Sometimes the incentives in our political system do seem rather perverse.  That's especially true when opponents are willing to make things up:

That's a former Obama speechwriter -- speaking for a clique that despises Rubio -- who responded to factual corrections by shifting goalposts, ignoring details that further dismantled his preferred narrative, then changing the subject (in response to which I trolled him a little).  But in spite of a number of mounting frustrations, there have been some rewards for Rubio's laudable efforts at consensus-building.  As Cortney noted earlier, CNN finally issued a correction for their inaccurate portrayal of Rubio's post-Parkland work on gun violence issues, which was so unfair that even some persistent Rubio detractors on the Right came to his defense:

In another meaningful moment from CNN's wall-to-wall coverage from the National Mall, the mother of a murdered Parkland teacher praised Rubio for his earnest attempts to listen and offer leadership toward achievable goals.  She explained how the Senator called her and spoke with her for 45 minutes, even though she's not even technically his constituent.  Watch through the last part of her comments:

"When I was first told that he had called, I was like, 'oh, why am I talking to him?  He doesn't believe in anything that we want to have happen.' [But] it was so amazing. I was so pleasantly surprised ... we talked a lot about common ground...If there are ten issues, he said, 'if five of them we all agree on, why don't we pass those five, and then let's debate the other five?' And at that point, he had me."

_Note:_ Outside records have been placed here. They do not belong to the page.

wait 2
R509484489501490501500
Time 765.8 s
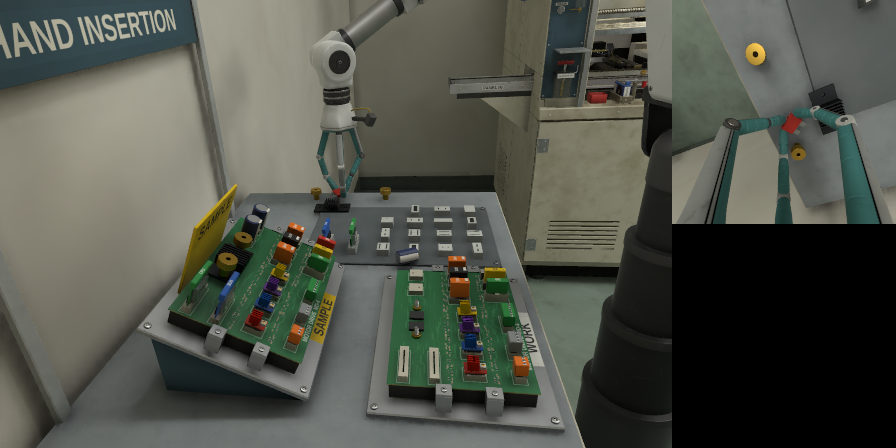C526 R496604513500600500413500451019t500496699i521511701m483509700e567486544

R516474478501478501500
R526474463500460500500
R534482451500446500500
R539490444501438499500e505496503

Ms. Schulman also had a message for the students who've accused Rubio and other NRA-supported politicians as having 'blood on their hands,' or selling out to the gun lobby at the expense of kids' lives: "One of the students was holding up [a sign reading], 'Marco Rubio took this amount of money from the NRA.' I really feel like we need to get past that," she said.  Schulman sounds like an adult who was genuinely interested in preventing future horrors, which requires building imperfect consensus with people who don't agree on everything. She does not sound like a partisan activist primarily interested in gaining attention and scoring cheap, ugly political points. Our national debate needs more of her and less of the type of activist she admonished in her answer.  At The Atlantic, Reihan Salam writes that Rubio is playing the role of a politician representing a party and a nation in transition:

There’s something about Senator Marco Rubio that inspires seething hatred in his detractors. But what is it, exactly? It’s natural that progressives wouldn’t be terribly fond of him, as he is an avowed conservative. What’s puzzling, though, is that Rubio seems more intensely disliked on the left than politicians well to his right, who don’t share his zeal for making the tax code more generous towards the working poor. Rubio’s critics on the right, meanwhile, ridicule him for his inconstancy, and his supposed tendency to buckle under pressure. Yet many of these same critics are admirers of President Donald Trump, who is hardly a model of ideological rectitude. The real reason Rubio is such a lightning rod, I suspect, is that it is in his nature to cross cultural and political boundaries...It’s easy to see Rubio as a tragic figure. But that would be a mistake. Right now, his boundary-crossing makes him a target. In the years to come, as the country continues to change, and as the need for new settlements that can reconcile the clashing interests of newcomers and the established grows more urgent, we’ll need him, and others like him, all the more.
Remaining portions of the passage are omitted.